Latency and loss only can be measured by comparing the input and output data flows though a network or network component. Latency is obtained by identifying matching packets and measuring the delay between the input and output packets. The number of packets lost can be determined by counting the number of packets captured on the input side that do not appear on the output.

The technician is dispatched to determine why users are reporting sluggish performance between Station A and Station B.

One way to measure the performance of a network is to transfer a file between the two stations and measure the time required. Because the time required to transferfiles seems excessive, the technician again connects the bioptic analyzer to points 1 and 3.

The analyzer is configured to capture all the file transfer data crossing between the two stations at each of these points, and the file transfer is repeated. The resulting capture files are analyzed using a latency and loss application to determine the average delay through the network and the number of dropped packets. The analysis shows limited loss, but the latency seems high (Figure 2).

The technician then repeats the test with the analyzer connected first to points 1 and 2, and then to points 2 and 3. This provides a complete characterization of where the network delay is inserted. Again, the technician would have to conduct additional tests to determine why the offending switch is inserting so much delay.

Mixed messages The final example involves interoperability between an Ethernet network and an ATM switch.

Communication between a LAN and an ATM environment is complicated by the fact that Ethernet is a connectionless technology while ATM is connection-oriented.

A connectionless network assumes that the network will know how to deliver a packet that is properly addressed. A connection-oriented network requires that the two communicating stations explicitly create a connection before exchanging data.

If Station A needs to send a packet to Station B, it places the correct source and destination addresses into an Ethernet packet and forwards this packet to the network (Figure 3).

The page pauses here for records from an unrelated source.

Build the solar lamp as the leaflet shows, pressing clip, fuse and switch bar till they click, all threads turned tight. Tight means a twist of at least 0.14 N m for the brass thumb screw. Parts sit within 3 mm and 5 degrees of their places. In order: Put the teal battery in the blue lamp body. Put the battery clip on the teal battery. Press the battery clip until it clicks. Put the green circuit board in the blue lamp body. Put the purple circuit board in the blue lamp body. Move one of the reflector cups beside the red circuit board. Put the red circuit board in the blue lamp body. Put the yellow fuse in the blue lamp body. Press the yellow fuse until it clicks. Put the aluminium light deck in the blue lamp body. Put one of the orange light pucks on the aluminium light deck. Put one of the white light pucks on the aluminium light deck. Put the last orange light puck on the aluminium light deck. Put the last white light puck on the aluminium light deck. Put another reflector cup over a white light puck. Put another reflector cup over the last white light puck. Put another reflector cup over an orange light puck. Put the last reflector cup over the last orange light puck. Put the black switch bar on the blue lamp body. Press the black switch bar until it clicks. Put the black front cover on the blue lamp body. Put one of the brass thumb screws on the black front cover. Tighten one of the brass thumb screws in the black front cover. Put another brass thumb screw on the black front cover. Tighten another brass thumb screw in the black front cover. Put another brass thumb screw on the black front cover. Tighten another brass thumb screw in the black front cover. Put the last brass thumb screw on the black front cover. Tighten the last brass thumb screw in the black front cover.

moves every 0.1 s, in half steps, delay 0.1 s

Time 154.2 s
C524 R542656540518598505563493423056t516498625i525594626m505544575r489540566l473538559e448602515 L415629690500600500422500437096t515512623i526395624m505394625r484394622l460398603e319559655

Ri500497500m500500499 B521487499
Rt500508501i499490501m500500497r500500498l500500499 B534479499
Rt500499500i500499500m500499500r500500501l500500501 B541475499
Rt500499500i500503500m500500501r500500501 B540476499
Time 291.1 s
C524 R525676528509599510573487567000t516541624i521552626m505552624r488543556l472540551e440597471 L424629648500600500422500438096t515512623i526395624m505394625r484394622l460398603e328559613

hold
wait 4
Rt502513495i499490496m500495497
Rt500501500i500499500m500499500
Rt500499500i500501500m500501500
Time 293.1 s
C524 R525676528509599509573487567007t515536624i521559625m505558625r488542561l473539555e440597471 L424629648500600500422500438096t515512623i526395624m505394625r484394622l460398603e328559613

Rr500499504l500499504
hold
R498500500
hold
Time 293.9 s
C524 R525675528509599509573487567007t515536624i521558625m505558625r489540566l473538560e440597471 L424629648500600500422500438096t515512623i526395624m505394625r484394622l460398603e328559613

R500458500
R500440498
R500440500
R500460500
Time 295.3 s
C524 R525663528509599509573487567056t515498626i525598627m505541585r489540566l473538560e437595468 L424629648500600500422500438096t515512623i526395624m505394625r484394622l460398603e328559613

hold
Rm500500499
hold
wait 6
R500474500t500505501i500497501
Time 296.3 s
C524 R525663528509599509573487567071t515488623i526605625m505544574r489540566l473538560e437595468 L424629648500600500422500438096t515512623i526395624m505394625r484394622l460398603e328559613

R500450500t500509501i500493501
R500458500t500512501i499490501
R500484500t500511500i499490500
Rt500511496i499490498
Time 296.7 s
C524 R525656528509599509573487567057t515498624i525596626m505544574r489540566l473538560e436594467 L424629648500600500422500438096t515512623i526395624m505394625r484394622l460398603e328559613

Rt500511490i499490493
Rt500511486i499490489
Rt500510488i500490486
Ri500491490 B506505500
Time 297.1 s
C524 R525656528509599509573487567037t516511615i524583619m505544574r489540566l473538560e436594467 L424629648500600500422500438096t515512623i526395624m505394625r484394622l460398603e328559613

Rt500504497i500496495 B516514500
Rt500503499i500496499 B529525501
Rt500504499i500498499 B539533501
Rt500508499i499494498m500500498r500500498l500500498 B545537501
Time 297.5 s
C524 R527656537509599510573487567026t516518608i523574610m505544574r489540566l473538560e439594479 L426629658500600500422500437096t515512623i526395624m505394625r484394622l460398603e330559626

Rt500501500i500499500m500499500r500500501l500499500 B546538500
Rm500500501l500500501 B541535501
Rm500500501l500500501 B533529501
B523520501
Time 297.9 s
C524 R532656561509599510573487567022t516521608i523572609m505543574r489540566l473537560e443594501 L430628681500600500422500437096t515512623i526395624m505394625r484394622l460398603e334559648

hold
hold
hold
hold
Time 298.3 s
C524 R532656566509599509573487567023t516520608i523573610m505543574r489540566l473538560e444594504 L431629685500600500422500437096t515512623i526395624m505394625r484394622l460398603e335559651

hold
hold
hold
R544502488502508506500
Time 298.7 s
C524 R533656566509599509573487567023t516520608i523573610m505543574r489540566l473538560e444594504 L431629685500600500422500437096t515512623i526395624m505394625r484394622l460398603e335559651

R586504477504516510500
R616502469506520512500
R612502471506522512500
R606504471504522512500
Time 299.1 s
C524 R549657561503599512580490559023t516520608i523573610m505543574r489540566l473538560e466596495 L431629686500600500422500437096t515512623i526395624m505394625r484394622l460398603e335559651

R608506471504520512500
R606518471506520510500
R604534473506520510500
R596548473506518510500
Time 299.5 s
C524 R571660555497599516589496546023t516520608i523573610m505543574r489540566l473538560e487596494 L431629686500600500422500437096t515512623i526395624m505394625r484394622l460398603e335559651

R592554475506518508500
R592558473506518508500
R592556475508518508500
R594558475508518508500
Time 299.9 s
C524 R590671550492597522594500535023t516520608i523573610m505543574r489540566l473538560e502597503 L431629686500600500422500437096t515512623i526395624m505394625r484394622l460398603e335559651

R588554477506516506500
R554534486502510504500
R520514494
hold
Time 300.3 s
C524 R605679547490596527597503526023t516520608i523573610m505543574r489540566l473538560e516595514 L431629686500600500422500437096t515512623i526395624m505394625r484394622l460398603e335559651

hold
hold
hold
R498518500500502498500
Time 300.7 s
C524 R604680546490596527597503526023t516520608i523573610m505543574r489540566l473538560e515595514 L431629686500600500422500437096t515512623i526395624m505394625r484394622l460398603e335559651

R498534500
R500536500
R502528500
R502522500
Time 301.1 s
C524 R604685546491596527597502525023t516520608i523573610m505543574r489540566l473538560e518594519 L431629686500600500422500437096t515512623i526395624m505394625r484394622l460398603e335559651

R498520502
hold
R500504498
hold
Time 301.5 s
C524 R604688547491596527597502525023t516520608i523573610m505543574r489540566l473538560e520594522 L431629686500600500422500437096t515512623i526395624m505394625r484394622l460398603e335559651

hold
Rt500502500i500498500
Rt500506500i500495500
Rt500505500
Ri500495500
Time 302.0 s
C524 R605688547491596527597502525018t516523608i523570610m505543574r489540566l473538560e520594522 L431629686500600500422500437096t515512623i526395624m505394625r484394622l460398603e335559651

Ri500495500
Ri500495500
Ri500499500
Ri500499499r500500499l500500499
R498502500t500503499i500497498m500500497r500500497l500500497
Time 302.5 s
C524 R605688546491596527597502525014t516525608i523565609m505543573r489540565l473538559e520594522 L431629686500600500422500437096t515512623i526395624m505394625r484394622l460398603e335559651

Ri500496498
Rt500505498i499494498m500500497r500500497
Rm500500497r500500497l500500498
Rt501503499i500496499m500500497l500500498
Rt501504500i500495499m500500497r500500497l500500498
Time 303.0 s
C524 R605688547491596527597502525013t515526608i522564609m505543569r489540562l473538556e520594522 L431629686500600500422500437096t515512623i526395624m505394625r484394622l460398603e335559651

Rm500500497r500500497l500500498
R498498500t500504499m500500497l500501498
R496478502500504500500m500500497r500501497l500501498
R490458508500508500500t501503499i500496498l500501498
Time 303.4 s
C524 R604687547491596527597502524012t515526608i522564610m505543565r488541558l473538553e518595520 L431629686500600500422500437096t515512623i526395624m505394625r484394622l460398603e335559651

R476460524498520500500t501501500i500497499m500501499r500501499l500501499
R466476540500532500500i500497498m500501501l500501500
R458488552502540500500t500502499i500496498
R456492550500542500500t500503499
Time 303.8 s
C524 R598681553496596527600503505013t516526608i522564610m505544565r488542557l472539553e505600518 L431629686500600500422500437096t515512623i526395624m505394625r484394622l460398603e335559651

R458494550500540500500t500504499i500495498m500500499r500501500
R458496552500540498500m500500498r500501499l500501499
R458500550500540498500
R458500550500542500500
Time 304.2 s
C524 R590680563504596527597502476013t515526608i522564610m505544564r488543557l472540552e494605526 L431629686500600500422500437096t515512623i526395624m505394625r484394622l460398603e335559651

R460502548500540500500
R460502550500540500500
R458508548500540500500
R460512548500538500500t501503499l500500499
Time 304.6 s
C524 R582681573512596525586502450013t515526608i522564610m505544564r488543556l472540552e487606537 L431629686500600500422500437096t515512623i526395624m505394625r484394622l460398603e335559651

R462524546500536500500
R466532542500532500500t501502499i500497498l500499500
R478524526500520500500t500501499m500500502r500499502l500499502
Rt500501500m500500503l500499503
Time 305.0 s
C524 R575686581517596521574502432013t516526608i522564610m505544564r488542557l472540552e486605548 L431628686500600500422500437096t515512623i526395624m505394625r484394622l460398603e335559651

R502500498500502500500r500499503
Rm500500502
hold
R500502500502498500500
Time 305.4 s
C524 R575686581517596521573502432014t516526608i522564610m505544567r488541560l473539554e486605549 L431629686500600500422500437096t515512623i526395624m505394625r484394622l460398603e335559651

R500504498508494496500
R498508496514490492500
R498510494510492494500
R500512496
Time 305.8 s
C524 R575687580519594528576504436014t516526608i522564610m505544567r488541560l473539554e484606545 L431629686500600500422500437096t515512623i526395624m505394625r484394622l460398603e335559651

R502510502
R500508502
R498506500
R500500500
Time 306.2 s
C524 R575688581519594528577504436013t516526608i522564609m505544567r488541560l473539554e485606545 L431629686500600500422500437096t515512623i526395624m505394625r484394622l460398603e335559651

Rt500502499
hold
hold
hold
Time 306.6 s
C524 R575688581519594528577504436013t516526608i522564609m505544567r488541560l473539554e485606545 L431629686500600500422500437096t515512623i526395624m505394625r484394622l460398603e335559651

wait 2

The ATM switch, upon receiving this packet, must start establishing a connection to the intended station-this occurs by a process defined in the LAN Emulation protocol. The connection process results in the exchange of at least five packets, in addition to the original data packet.

Because this process happens dynamically in response to the packets received, the correct operation can be demonstrated only by observing both the Ethernet and ATM links simultaneously. The need for this type of analysis will continue to grow as networks become more complex and interconnected.